Cleide Araújo, fundadora da Amires, confirma:

— Criamos um sistema online para manter atendimentos psicológicos, jurídicos e acompanhamento social dos beneficiários. Além disso, buscamos saber a situação de todos, arrecadamos e distribuímos kits de limpeza, de higiene e cestas básicas. E outras pessoas nos pediram ajuda. Mas, ao mesmo tempo, tivemos que dispensar os seis funcionários, estamos com três meses de aluguel atrasado, luz cortada, e sem dar nem dinheiro da passagem para o voluntário.

Medidas necessárias

Para Alan Maia, a saída estaria na união do governo e de empresas na causa.

— Não houve medidas do governo focadas nas organizações sem fins lucrativos, e muitas delas não conseguem se encaixar nos requisitos pedidos pelos bancos para concederem créditos a juros baixos, por exemplo; ou nas medidas de preservação dos empregos, como a redução de jornadas e salários. As ONGs têm particularidades. E no âmbito corporativo, falta uma flexibilização das empresas que ajudam causas sociais, para o uso dos recursos no pagamento de contas. Geralmente, elas financiam apenas projetos de atendimento à população — afirma.
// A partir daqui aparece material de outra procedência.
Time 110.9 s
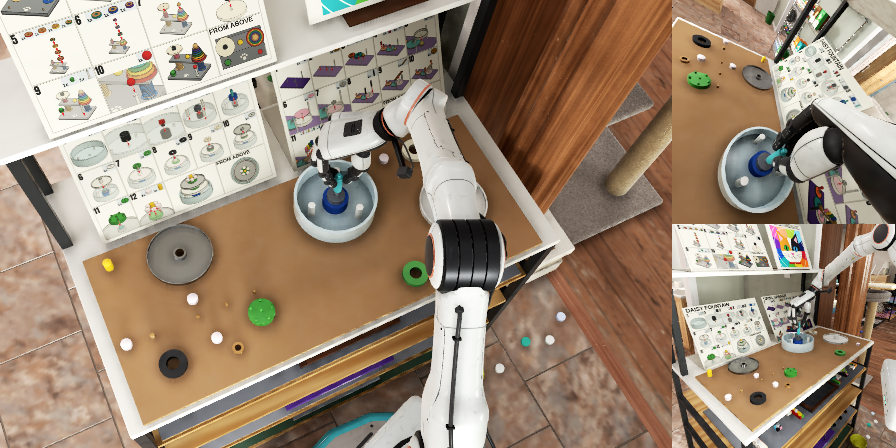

A ONG Solar Meninos de Luz, que oferece educação básica escolar para crianças e adolescentes das comunidades Pavão-Pavãozinho e Cantagalo, na Zona Sul do Rio, se reconhece como uma exceção. Conseguiu um empréstimo de R$ 300 mil, o que foi fundamental para não fazer demissões em seu quadro.

— Nós temos um bazar de roupas e objetos de doação, que arrecadava cerca de R$ 30 mil por mês. Com o isolamento, essa perda foi uma primeira pancada. Também a casa espírita que nos mantém fechou, então afetou nossa arrecadação. Mas solicitamos empréstimo para a folha de pagamento do pessoal, que vamos pagar em 36 vezes com juros lá embaixo. E deu para passar pela pandemia sem nenhuma demissão — conta o presidente Guilherme Maltaroli: — Mas isso não é acessível para todas as organizações sem fins lucrativos. O Solar tem 29 anos e ao longo desse tempo montou uma estrutura profissional que lhe permite buscar ajuda. Por exemplo, para conseguir um empréstimo, é preciso ter na conta valor suificente para o pagamento de uma folha. Nem todas têm.

Ainda assim, ele lamenta a ironia do quadro: a verba caiu, o trabalho aumentou.

— Conseguimos contratar uma pessoa de Comunicação para ajudar nas campanhas necessárias. Mas também foi necessário aplicar a Medida Provisória de redução dos salários em 25%. Os professores estão exaustos. Não tivemos um dia sequer sem aula e e eles tiveram que se adaptar ao novo modelo de ensina. A ONG toda precisou se adaptar. Como as crianças tinham três refeições diárias na escola, nos preocupamos em conseguir alimentos regulares para eles. E depois ampliamos a distribuição de cestas para mais 300 famílias da comunidade. Arrecadamos livros com escritores, verduras e legumes frescos, material pedagógico e de higiene para os alunos — pontua.

Financiamento coletivo

As plataformas de financiamento coletivo foram o meio que muitas empresas do terceiro setor e mesmo cultural, ou muito afetadas pela pandemia, acharam para financiar seus custos. As pessoas doam para ajudar pela internet e ás vezes recebem uma recompensa.

No site Vakinha, o número de campanhas publicadas com viés solidário aumentou em quase 40% na pandemia, e os saques realizados para entidades/terceiro setor aumentou 3,5 vezes e o valor repassado aumentou em 9 vezes. No site Benfeitoria, a criação de crowdfundings aumentou mais de seis vezes em junho e julho em relação ao ano passado. Na plataforma Catarse 545 projetos sobre COVID-19 foram criados e, juntos, arrecadaram mais de R$ 5 milhões.

— Temos recebido muitas campanhas para ajudar negócios locais a atravessar a pandemia, projetos voltados para o combate à covid-19 em comunidades indígenas e iniciativas para apoiar profissionais do setor cultural e criativo. Muita gente está descobrindo o financiamento coletivo como uma opção — afirma Rodrigo Machado, presidente e co-fundador do Catarse.